Aus genetischer Perspektive sind die Rheumatoide Arthritis (RA) und der systematische Lupus erythematosus (SLE) derzeit die am besten untersuchten autoimmunen Bindegewebserkrankungen. In genomweiten Assoziationsstudien unter 29.880 Patienten wurden 377 Kandidatengene (ausserhalb der HLA-Loci)bei einer Kohorte von 29.880 Patienten mit RA identifiziert. 98 dieser Gene waren mit einem zweifachen Anstieg des Risikos für die Entwicklung einer RA assoziiert (2).Für 15 davon war bereits früher eine Assoziation mit primären Immunmangelsyndromen gezeigt worden (3).Sie kodieren für Moleküle, die in vielfacher Weise bei der Immunregulation von Bedeutung sind.
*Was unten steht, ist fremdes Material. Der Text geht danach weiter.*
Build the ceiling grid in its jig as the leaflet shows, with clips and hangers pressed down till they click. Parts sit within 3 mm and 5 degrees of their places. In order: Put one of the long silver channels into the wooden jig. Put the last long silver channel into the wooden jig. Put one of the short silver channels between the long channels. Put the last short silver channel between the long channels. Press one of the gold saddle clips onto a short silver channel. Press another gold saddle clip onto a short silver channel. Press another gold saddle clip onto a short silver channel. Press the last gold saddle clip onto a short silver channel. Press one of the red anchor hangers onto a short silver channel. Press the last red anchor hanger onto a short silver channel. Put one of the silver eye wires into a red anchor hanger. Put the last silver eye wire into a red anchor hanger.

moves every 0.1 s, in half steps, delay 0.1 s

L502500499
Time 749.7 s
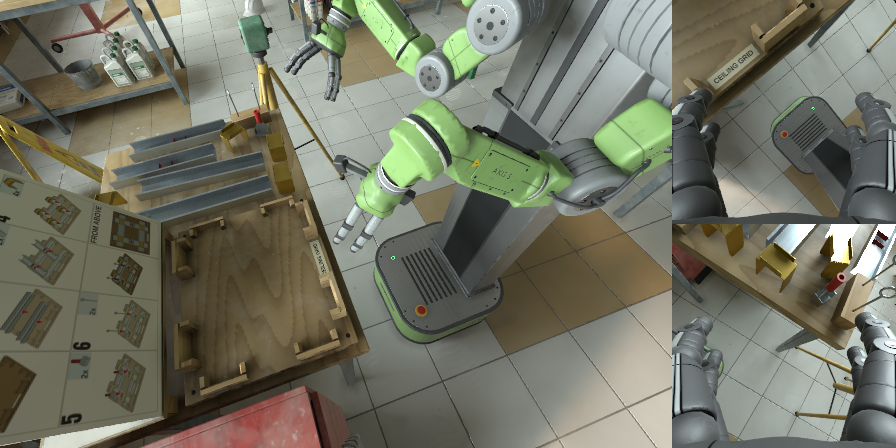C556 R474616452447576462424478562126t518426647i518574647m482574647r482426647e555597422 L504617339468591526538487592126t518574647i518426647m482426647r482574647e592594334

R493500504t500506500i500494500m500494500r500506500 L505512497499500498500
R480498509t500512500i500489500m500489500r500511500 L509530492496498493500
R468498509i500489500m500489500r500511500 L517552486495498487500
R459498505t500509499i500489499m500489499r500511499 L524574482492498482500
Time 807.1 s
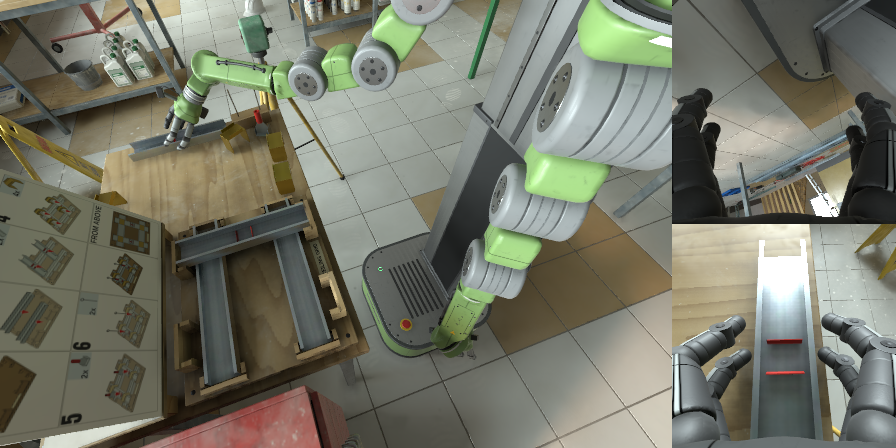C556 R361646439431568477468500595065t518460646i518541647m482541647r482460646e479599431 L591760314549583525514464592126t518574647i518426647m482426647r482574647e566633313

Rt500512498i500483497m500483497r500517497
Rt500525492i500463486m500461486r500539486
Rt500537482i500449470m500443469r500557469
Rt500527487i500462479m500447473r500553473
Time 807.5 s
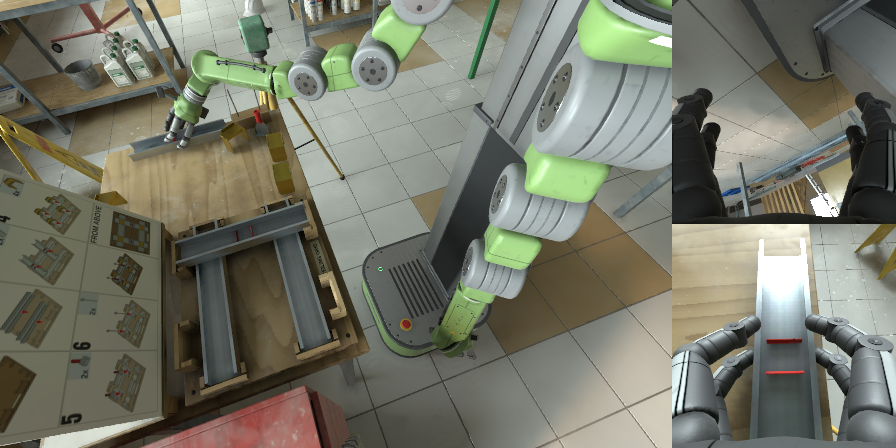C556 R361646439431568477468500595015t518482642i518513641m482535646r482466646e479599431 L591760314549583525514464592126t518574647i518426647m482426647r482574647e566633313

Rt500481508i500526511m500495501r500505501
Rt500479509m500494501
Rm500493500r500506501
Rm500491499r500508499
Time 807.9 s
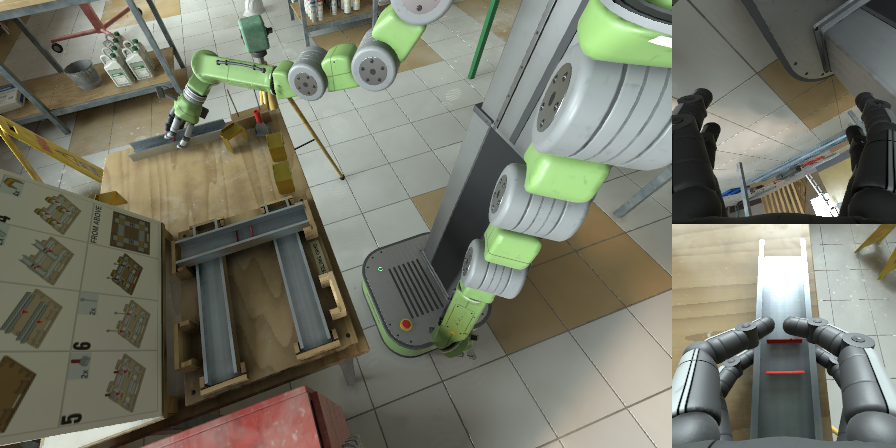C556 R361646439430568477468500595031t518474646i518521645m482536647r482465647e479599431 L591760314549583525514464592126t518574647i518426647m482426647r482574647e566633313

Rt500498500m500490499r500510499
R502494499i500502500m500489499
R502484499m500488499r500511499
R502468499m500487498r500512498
Dazu zählen z.B. für Apoptose verantwortliche Moleküle, wie Caspase-8 und Caspase-10, die a-Kette des Interleukin 2 (IL-2) Rezeptors (= CD25), der im Thymus für die negative Selektion von T-Zellen verantwortliche autoimmune Regulationsfaktor AIRE, der Interferon-gRezeptor 2 und der Interferon-Regulationsfaktor 8 (4).

 

Diese interessante Thematik wird in einer Übersichtsarbeit von RE Schmidt, B. Grimbacher und T. Witte(5)präzise und gut illustriert zusammengefasst. Die Schlüsselpunkte dieser Arbeit sind nochmals folgende:

 

(a) die Immundysregulation bei vielen primären Immunmangelsyndromen führt häufig zur Manifestation von Autoimmunerkrankungen

(b)Mutationen verschiedenster Gene können sowohl zu Immunmangel als auch zu Autoimmunität führen

(c)Spezifische Kenntnisse über diese genetischen Veränderungen und ihre pathophysiologischen Konsequenzen sollten die Entwicklung neuer therapeutischer Vorgangsweisen ermöglichen

(d)genauere Kenntnisse der primären Immunmangelsyndrome werden ein besseres Verständnis potentieller infektionsbedingter Nebenwirkungen erlauben, wenn Disease-Modifying Anti-Rheumatic Drugs(DMARDs) für die Behandlung rheumatischer Erkrankungen verwendet werden.

 

 

 

Ref.

(1)

Fischer A., Provot J., Jais J.

„Autoimmune and inflammatory manifestations occur frequently in patients with primary immunodeficiencies“

J Allergy Clin Immunol. 2017 Nov;140(5):1388-1393.

 

https://www.ncbi.nlm.nih.gov/pubmed/28192146

 

 

(2)

Okada Y. et al.

„Genetics of rheumatoid arthritis contributes to biology and drug discovery“

Nature. 2014 Feb 20;506(7488):376-381.

 

https://www.ncbi.nlm.nih.gov/pubmed/24390342

 

 

(3)

Grimbacher B. et al.

„The crossroads of autoimmunity and immunodeficiency: Lessons from polygenic traits and monogenic defects“

J Allergy Clin Immunol. 2016 Jan;137(1):3-17

 

https://www.ncbi.nlm.nih.gov/pubmed/26768758

 

 

(4)

Ghodke-Puranik Y., Niewold TB

„Immunogenetics of systemic lupus erythematosus: a comprehensive review“

J Autoimmun. 2015 Nov;64:125-36.

 

https://www.ncbi.nlm.nih.gov/pubmed/26324017

 

 

(5)

Schmidt RE, Grimbacher B., Witte T.

„Autoimmunity and primary immunodeficiency: two sides of the same coin?“

Nat Rev Rheumatol. 2017 Dec 19;14(1):7-18.